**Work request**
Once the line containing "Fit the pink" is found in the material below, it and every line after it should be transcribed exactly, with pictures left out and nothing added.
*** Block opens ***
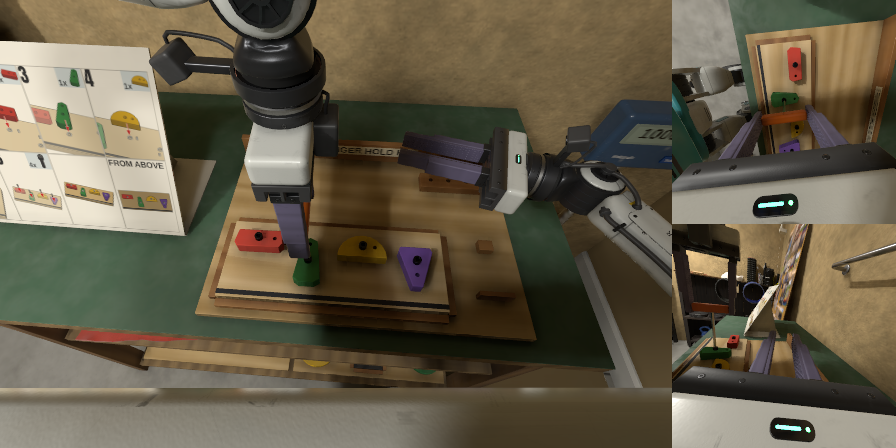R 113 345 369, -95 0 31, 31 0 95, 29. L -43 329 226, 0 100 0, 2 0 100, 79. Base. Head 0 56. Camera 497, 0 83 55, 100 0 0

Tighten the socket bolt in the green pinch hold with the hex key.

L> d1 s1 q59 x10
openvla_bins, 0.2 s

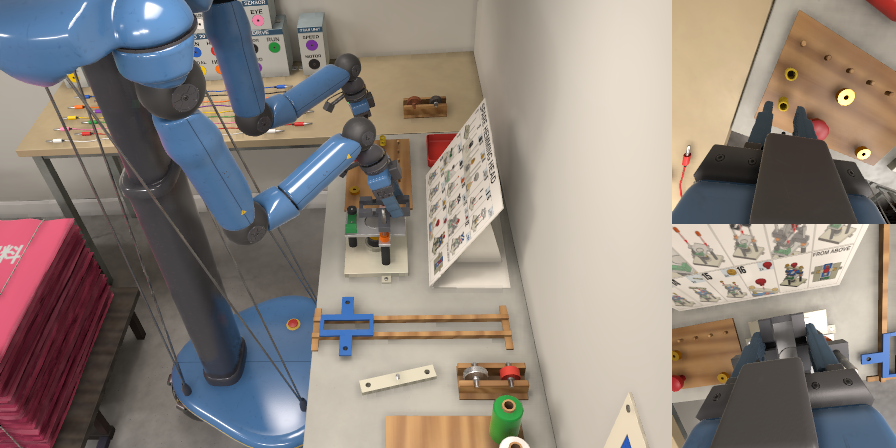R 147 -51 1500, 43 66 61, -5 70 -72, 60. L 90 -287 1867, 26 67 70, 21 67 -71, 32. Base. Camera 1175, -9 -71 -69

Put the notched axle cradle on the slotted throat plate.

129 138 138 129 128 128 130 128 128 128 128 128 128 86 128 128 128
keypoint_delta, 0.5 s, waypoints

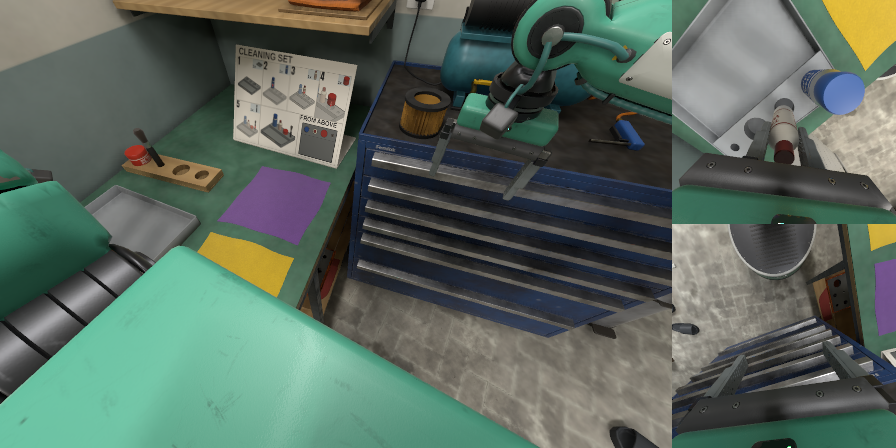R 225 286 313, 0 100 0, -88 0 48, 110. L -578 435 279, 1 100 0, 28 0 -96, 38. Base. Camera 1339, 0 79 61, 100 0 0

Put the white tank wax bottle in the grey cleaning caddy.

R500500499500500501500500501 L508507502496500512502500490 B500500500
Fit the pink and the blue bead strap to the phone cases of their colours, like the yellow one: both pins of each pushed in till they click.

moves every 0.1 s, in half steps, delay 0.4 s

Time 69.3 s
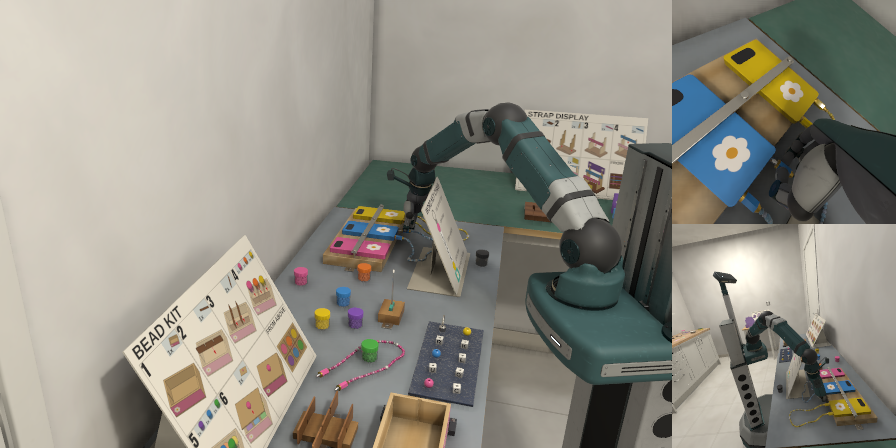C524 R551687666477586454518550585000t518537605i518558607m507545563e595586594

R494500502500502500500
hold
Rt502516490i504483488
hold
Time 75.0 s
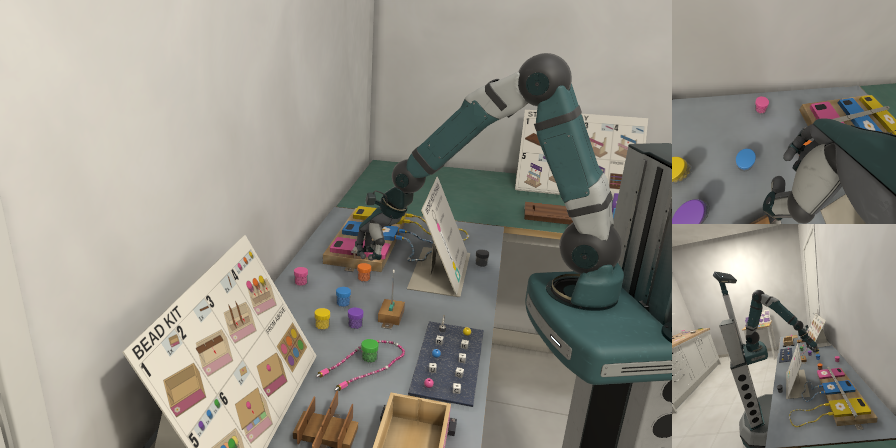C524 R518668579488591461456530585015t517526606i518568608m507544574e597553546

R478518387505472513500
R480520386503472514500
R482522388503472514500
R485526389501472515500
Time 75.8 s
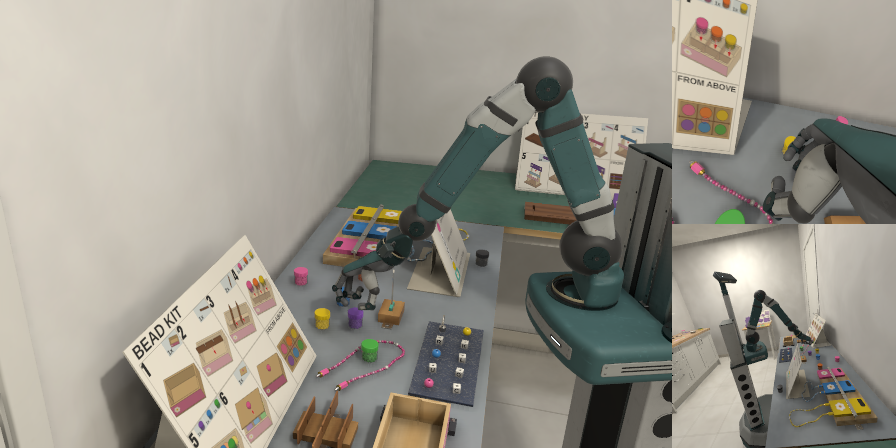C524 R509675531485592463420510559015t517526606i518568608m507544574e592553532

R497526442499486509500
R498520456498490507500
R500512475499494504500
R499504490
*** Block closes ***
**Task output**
Fit the pink and the blue bead strap to the phone cases of their colours, like the yellow one: both pins of each pushed in till they click.

moves every 0.1 s, in half steps, delay 0.4 s

Time 69.3 s
C524 R551687666477586454518550585000t518537605i518558607m507545563e595586594

R494500502500502500500
hold
Rt502516490i504483488
hold
Time 75.0 s
C524 R518668579488591461456530585015t517526606i518568608m507544574e597553546

R478518387505472513500
R480520386503472514500
R482522388503472514500
R485526389501472515500
Time 75.8 s
C524 R509675531485592463420510559015t517526606i518568608m507544574e592553532

R497526442499486509500
R498520456498490507500
R500512475499494504500
R499504490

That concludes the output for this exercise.